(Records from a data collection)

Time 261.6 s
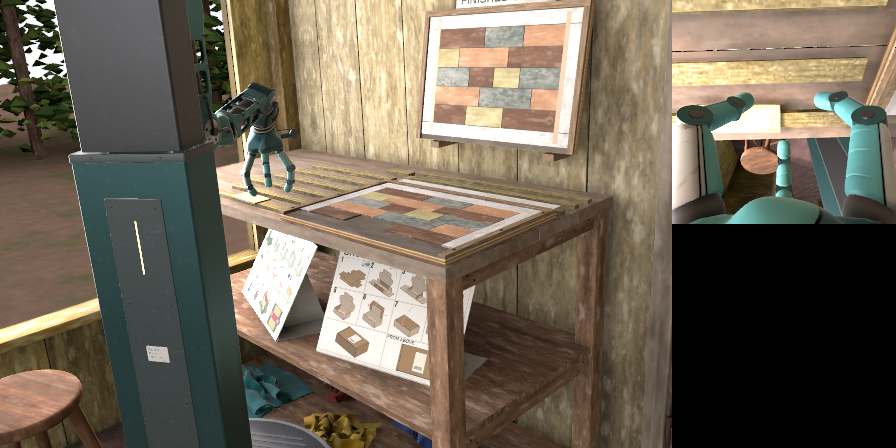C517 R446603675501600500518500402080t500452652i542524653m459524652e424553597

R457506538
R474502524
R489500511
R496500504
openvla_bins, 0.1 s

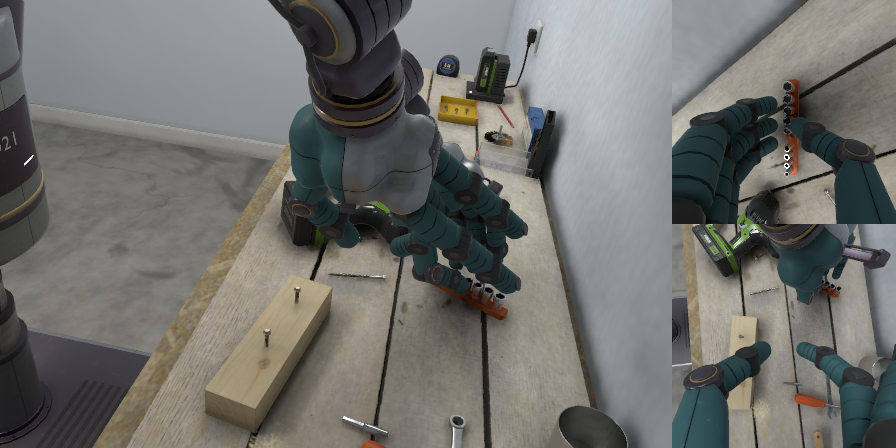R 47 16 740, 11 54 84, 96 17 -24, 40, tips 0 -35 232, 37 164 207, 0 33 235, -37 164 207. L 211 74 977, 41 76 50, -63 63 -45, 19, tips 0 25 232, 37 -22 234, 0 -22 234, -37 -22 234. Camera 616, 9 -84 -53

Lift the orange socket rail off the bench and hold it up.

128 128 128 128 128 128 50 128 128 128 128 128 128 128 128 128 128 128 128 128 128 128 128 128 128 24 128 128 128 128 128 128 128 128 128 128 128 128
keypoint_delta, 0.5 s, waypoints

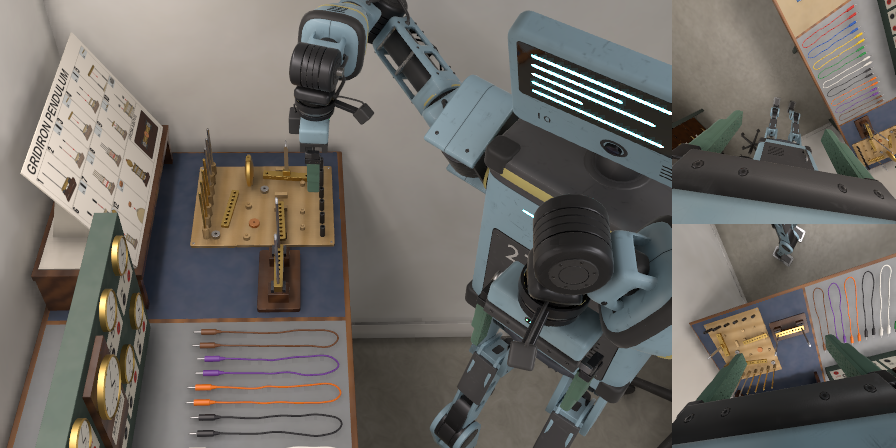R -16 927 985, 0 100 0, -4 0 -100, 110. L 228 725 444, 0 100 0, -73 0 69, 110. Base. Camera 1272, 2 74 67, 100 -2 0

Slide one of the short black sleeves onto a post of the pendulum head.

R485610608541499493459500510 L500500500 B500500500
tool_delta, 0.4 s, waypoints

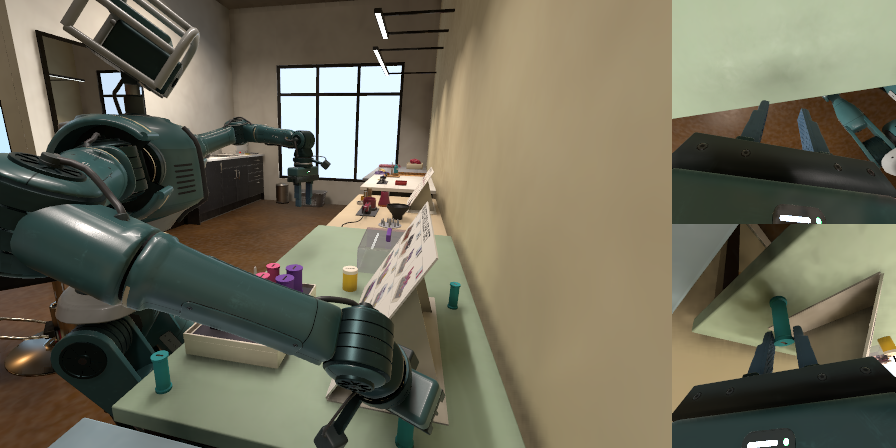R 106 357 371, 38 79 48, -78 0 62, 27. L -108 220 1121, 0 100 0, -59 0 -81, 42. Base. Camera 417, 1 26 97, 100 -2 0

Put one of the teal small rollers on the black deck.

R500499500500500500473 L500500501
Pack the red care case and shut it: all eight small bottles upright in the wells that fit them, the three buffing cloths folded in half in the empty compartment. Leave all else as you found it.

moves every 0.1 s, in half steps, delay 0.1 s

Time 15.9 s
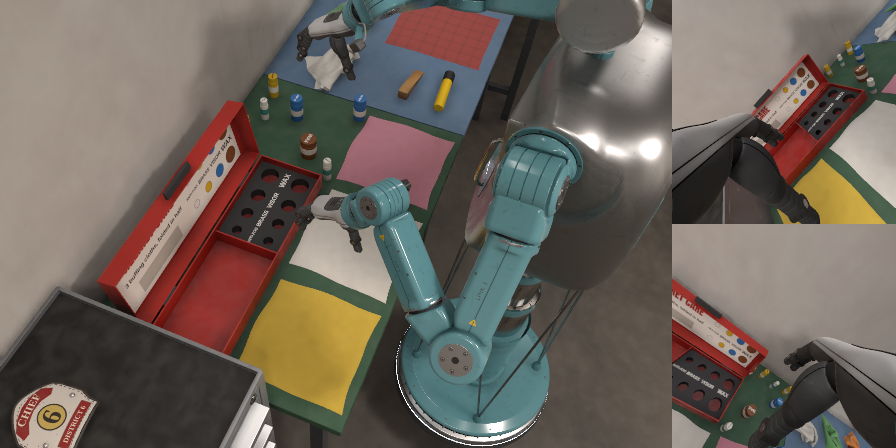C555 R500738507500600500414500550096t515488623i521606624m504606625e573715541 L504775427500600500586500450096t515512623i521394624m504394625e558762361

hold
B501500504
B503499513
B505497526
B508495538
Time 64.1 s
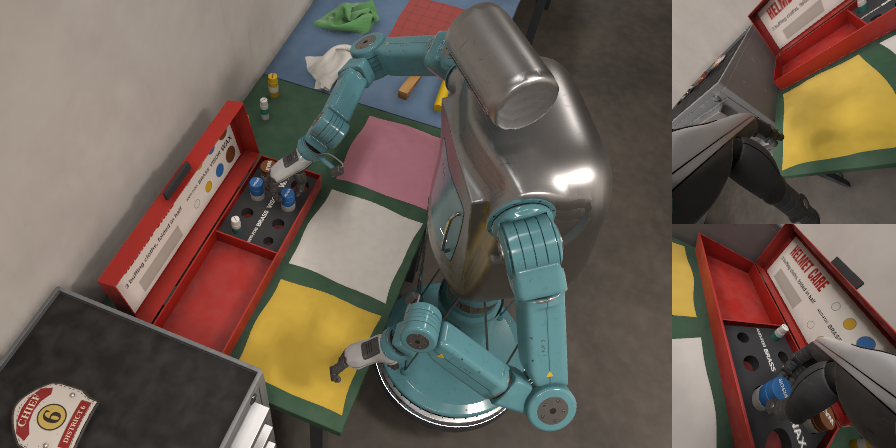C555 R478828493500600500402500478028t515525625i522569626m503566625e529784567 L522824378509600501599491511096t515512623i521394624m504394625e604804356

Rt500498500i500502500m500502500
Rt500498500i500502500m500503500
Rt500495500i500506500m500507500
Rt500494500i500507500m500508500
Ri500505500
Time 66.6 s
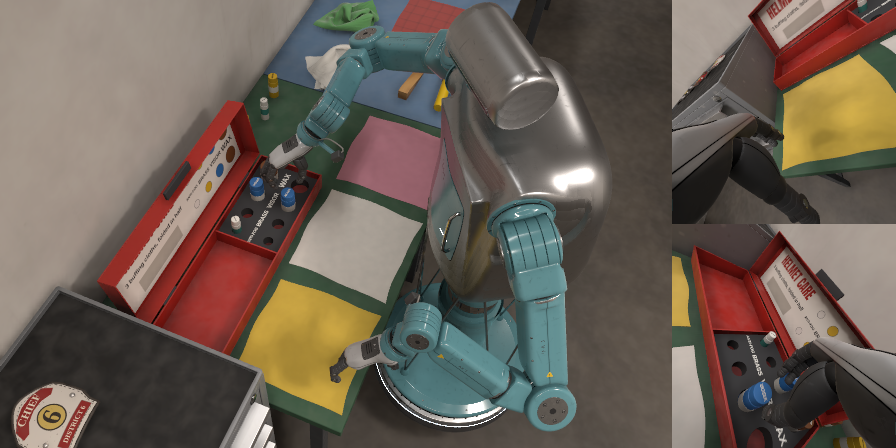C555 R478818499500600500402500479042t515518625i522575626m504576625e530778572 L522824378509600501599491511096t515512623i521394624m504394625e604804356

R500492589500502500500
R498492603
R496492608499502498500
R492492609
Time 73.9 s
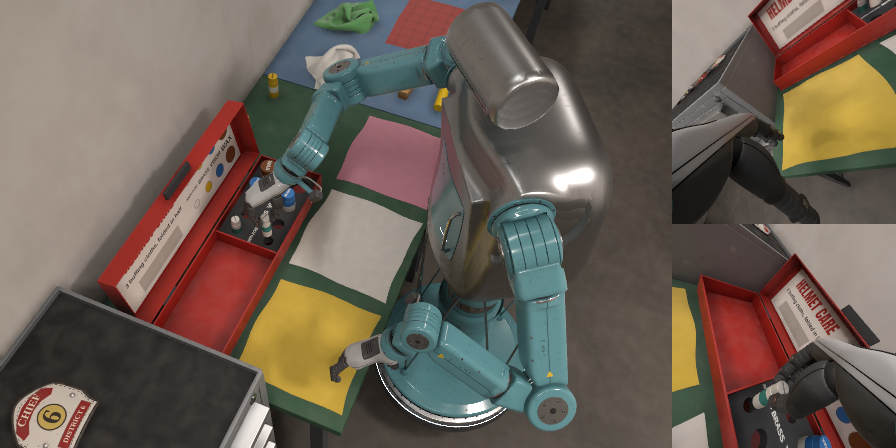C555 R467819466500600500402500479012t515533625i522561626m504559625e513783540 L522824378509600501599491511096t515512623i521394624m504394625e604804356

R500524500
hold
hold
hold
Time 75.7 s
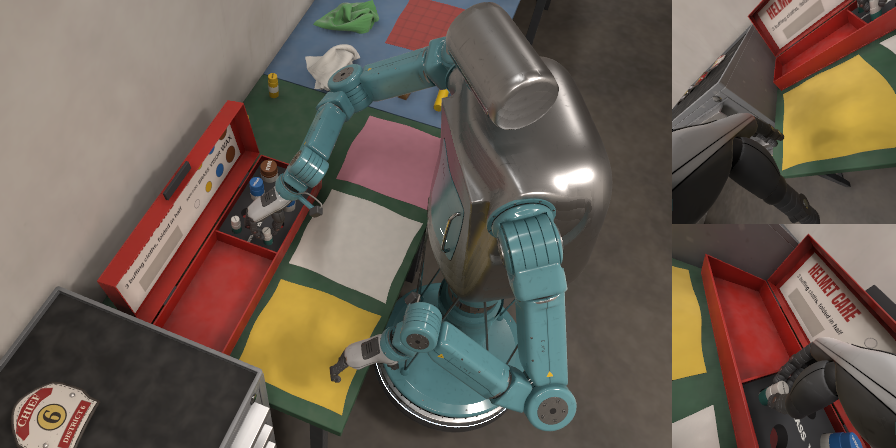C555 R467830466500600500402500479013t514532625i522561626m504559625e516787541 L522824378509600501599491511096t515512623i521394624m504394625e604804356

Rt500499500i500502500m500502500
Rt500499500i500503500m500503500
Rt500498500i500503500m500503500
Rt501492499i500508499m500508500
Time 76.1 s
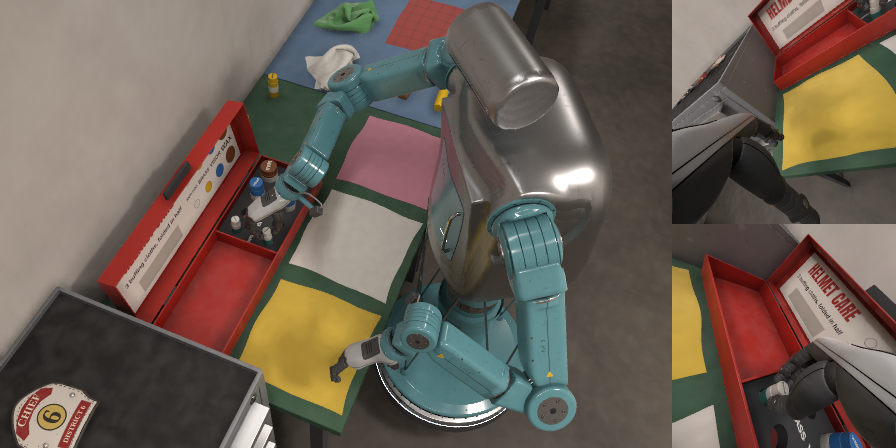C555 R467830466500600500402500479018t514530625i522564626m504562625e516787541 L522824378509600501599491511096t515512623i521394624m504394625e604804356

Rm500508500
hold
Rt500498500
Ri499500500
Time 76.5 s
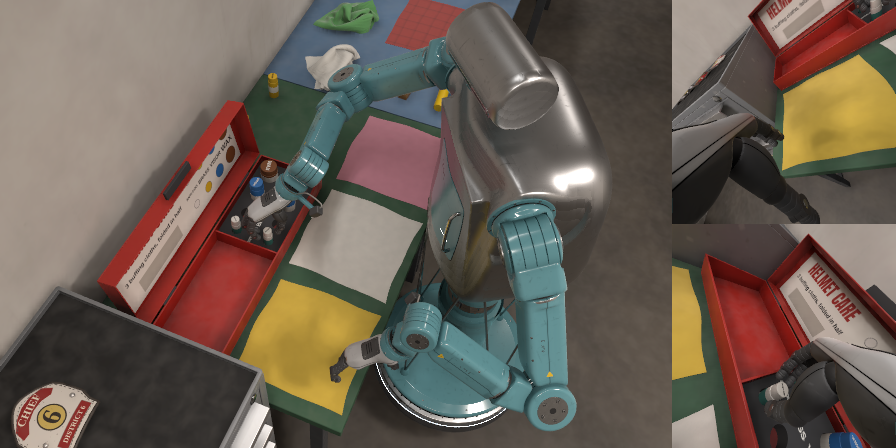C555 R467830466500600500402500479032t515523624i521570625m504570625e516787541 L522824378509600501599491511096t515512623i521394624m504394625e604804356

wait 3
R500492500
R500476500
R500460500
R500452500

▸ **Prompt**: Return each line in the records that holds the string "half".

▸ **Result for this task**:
Pack the red care case and shut it: all eight small bottles upright in the wells that fit them, the three buffing cloths folded in half in the empty compartment. Leave all else as you found it.
moves every 0.1 s, in half steps, delay 0.1 s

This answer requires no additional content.